Von Pagėgiai zog Gisela weiter nach Natkiškiai (heute Rajongemeinde Pagėgiai). Dort passte sie auf die Kinder auf und verrichtete andere Arbeiten. Gisela konnte damals Litauisch weder lesen noch schreiben, und auch sprechen konnte sie nur einige vereinzelte Worte. In die Schule ließ man sie nicht gehen. Die Sprache hat sie im Laufe ihres langen Irrens durch Litauen gelernt.
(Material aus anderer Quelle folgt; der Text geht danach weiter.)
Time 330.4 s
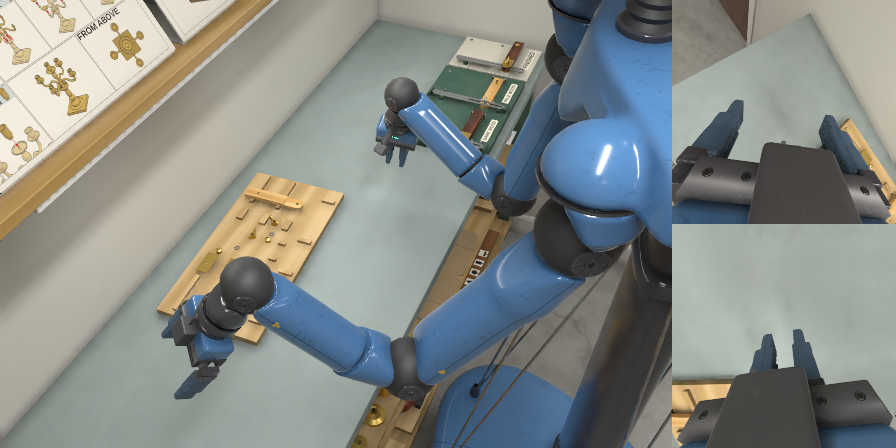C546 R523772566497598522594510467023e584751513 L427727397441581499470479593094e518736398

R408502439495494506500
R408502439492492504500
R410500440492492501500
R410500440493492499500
Einige Zeit später kehrte sie nach Pagėgiai zurück und übernahm dort alle Arbeiten, die gerade anfielen. Mit 14 Jahren kam sie nach Usėnai (heute Rajongemeinde Šilutė), wo sie bei einem alten Ehepaar Obdach fand. Von 1952 bis 1953 war sie ihr Hausmädchen. Dort lebte auch die Familie Jakštai. Dank dieser Familie wurde Gisela 1953 in der Kirche von Rukai (heute Rajongemeinde Pagėgiai) und erhielt einen neuen Namen. Auf diese Weise wurde aus Gisela Launert Irena Jakštaite. Die Jakštai kümmerten sich ebenfalls darum, dass Irena in Gargždai ein Pass ausgestellt wurde. Dann schlug eine Frau aus Usėnai Irena vor, nach Šernai (heute Rajongemeinde Klaipėda) zu ihrer Schwester zu fahren und dort auf deren Kind aufzupassen. So geriet sie in die Rajongemeinde Klaipėda. Mit 15 Jahren kam sie nach Plikiai (heute Rajongemeinde Klaipėda) zu einer Lehrerfamilie, die Irena sehr gut behandelte und sie unterstützte.

Im Alter von 18 Jahren heiratete sie Algis Bružas und wurde Irena Bružiene. Das Paar bekam die Töchter Audronė und Rima. In Plikiai hat sie mit ihrem Mann fast 40 Jahre gelebt, nach dem Tod des Ehemannes ist sie nach Klaipėda gezogen.

Irena erinnert sich: „Zu Sowjetzeiten hatte ich Angst meinen Namen zu nennen, denn alles Deutsche war verpönt. Also habe ich den Mund gehalten.“

Nach Wiederherstellung der litauischen Unabhängigkeit schaltete Irena das Internationale Rote Kreuz ein, weil sie sich Informationen über ihre Familie erhoffte. 2005 erfuhr sie, dass ihr Vater Willi Launert 1989 gestorben war. Diese Information erhielt sie von seiner zweiten Frau. Willi Launert war 1949 aus sowjetischer Kriegsgefangenenschaft nach Deutschland zurückgekehrt und hatte seine Mutter wiedergefunden. Diese erzählte ihm, dass seine erste Frau Margarete mit den Töchtern Gisela und Karin sowie ihren Eltern vor der Roten Armee geflüchtet sei, jedoch unterwegs zusammen mit dem Vater erschossen wurde. Das Schicksal der Kinder sei unbekannt.

Bis heute weiß man nicht, was aus Irena Bružienės jüngerer Schwester Karin geworden ist und wie es ihrer Großmutter ergangen ist, nachdem Irena sie in der Schule zurückgelassen hatte.

Am 26. März 2012 wurde Irena Bružienė der Status als Besatzungsopfer (ehemals obdachloses Kind) zuerkannt.